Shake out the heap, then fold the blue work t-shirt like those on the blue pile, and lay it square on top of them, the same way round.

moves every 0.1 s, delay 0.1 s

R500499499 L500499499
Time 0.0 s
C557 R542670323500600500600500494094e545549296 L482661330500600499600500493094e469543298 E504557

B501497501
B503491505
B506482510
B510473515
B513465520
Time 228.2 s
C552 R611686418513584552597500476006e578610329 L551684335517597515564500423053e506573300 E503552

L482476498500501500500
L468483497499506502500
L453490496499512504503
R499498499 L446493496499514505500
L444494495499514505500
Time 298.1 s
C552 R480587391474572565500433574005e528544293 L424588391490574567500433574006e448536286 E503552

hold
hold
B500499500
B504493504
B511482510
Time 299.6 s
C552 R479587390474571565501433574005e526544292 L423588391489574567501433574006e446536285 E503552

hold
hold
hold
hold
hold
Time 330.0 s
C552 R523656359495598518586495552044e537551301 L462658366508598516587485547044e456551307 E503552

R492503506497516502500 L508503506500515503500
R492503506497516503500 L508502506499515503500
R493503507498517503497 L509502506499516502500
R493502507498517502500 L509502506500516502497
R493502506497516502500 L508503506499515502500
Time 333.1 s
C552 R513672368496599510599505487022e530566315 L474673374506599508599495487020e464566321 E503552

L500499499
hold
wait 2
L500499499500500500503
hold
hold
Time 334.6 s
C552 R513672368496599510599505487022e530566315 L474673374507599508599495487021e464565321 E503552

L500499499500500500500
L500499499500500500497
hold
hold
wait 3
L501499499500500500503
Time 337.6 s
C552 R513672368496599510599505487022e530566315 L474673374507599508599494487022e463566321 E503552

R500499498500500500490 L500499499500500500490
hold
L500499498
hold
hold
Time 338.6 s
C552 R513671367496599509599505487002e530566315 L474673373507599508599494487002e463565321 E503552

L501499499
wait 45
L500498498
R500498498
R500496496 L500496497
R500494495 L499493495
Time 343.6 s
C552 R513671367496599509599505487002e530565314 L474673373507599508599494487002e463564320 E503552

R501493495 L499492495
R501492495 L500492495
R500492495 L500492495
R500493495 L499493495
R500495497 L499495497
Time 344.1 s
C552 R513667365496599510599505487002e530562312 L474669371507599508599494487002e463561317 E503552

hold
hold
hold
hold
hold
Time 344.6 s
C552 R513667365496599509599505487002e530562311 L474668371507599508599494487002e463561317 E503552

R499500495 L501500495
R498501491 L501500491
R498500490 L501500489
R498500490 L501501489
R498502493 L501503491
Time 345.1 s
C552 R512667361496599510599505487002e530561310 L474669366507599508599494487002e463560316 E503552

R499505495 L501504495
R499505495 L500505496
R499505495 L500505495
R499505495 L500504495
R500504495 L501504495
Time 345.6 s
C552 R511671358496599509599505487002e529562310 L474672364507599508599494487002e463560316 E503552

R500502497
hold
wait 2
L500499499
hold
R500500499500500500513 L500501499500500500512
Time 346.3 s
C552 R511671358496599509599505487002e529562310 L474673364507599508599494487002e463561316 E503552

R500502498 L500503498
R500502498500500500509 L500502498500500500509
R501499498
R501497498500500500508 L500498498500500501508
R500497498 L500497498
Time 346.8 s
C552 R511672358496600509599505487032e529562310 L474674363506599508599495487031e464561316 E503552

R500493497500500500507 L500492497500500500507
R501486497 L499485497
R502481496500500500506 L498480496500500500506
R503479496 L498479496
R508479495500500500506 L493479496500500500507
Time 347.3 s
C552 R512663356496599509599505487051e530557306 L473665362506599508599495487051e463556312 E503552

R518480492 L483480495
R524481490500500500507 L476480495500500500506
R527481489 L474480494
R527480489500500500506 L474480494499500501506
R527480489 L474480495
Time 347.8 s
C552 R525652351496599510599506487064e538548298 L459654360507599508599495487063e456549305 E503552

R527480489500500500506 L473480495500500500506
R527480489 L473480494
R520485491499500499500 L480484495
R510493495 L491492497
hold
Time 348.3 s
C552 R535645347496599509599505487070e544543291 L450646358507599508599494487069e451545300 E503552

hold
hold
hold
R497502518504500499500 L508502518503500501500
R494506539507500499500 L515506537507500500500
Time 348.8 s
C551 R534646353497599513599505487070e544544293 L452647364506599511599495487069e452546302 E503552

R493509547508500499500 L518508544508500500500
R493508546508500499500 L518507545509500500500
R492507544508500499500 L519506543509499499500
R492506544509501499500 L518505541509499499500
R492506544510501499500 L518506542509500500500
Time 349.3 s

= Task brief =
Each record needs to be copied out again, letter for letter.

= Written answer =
Shake out the heap, then fold the blue work t-shirt like those on the blue pile, and lay it square on top of them, the same way round.

moves every 0.1 s, delay 0.1 s

R500499499 L500499499
Time 0.0 s
C557 R542670323500600500600500494094e545549296 L482661330500600499600500493094e469543298 E504557

B501497501
B503491505
B506482510
B510473515
B513465520
Time 228.2 s
C552 R611686418513584552597500476006e578610329 L551684335517597515564500423053e506573300 E503552

L482476498500501500500
L468483497499506502500
L453490496499512504503
R499498499 L446493496499514505500
L444494495499514505500
Time 298.1 s
C552 R480587391474572565500433574005e528544293 L424588391490574567500433574006e448536286 E503552

hold
hold
B500499500
B504493504
B511482510
Time 299.6 s
C552 R479587390474571565501433574005e526544292 L423588391489574567501433574006e446536285 E503552

hold
hold
hold
hold
hold
Time 330.0 s
C552 R523656359495598518586495552044e537551301 L462658366508598516587485547044e456551307 E503552

R492503506497516502500 L508503506500515503500
R492503506497516503500 L508502506499515503500
R493503507498517503497 L509502506499516502500
R493502507498517502500 L509502506500516502497
R493502506497516502500 L508503506499515502500
Time 333.1 s
C552 R513672368496599510599505487022e530566315 L474673374506599508599495487020e464566321 E503552

L500499499
hold
wait 2
L500499499500500500503
hold
hold
Time 334.6 s
C552 R513672368496599510599505487022e530566315 L474673374507599508599495487021e464565321 E503552

L500499499500500500500
L500499499500500500497
hold
hold
wait 3
L501499499500500500503
Time 337.6 s
C552 R513672368496599510599505487022e530566315 L474673374507599508599494487022e463566321 E503552

R500499498500500500490 L500499499500500500490
hold
L500499498
hold
hold
Time 338.6 s
C552 R513671367496599509599505487002e530566315 L474673373507599508599494487002e463565321 E503552

L501499499
wait 45
L500498498
R500498498
R500496496 L500496497
R500494495 L499493495
Time 343.6 s
C552 R513671367496599509599505487002e530565314 L474673373507599508599494487002e463564320 E503552

R501493495 L499492495
R501492495 L500492495
R500492495 L500492495
R500493495 L499493495
R500495497 L499495497
Time 344.1 s
C552 R513667365496599510599505487002e530562312 L474669371507599508599494487002e463561317 E503552

hold
hold
hold
hold
hold
Time 344.6 s
C552 R513667365496599509599505487002e530562311 L474668371507599508599494487002e463561317 E503552

R499500495 L501500495
R498501491 L501500491
R498500490 L501500489
R498500490 L501501489
R498502493 L501503491
Time 345.1 s
C552 R512667361496599510599505487002e530561310 L474669366507599508599494487002e463560316 E503552

R499505495 L501504495
R499505495 L500505496
R499505495 L500505495
R499505495 L500504495
R500504495 L501504495
Time 345.6 s
C552 R511671358496599509599505487002e529562310 L474672364507599508599494487002e463560316 E503552

R500502497
hold
wait 2
L500499499
hold
R500500499500500500513 L500501499500500500512
Time 346.3 s
C552 R511671358496599509599505487002e529562310 L474673364507599508599494487002e463561316 E503552

R500502498 L500503498
R500502498500500500509 L500502498500500500509
R501499498
R501497498500500500508 L500498498500500501508
R500497498 L500497498
Time 346.8 s
C552 R511672358496600509599505487032e529562310 L474674363506599508599495487031e464561316 E503552

R500493497500500500507 L500492497500500500507
R501486497 L499485497
R502481496500500500506 L498480496500500500506
R503479496 L498479496
R508479495500500500506 L493479496500500500507
Time 347.3 s
C552 R512663356496599509599505487051e530557306 L473665362506599508599495487051e463556312 E503552

R518480492 L483480495
R524481490500500500507 L476480495500500500506
R527481489 L474480494
R527480489500500500506 L474480494499500501506
R527480489 L474480495
Time 347.8 s
C552 R525652351496599510599506487064e538548298 L459654360507599508599495487063e456549305 E503552

R527480489500500500506 L473480495500500500506
R527480489 L473480494
R520485491499500499500 L480484495
R510493495 L491492497
hold
Time 348.3 s
C552 R535645347496599509599505487070e544543291 L450646358507599508599494487069e451545300 E503552

hold
hold
hold
R497502518504500499500 L508502518503500501500
R494506539507500499500 L515506537507500500500
Time 348.8 s
C551 R534646353497599513599505487070e544544293 L452647364506599511599495487069e452546302 E503552

R493509547508500499500 L518508544508500500500
R493508546508500499500 L518507545509500500500
R492507544508500499500 L519506543509499499500
R492506544509501499500 L518505541509499499500
R492506544510501499500 L518506542509500500500
Time 349.3 s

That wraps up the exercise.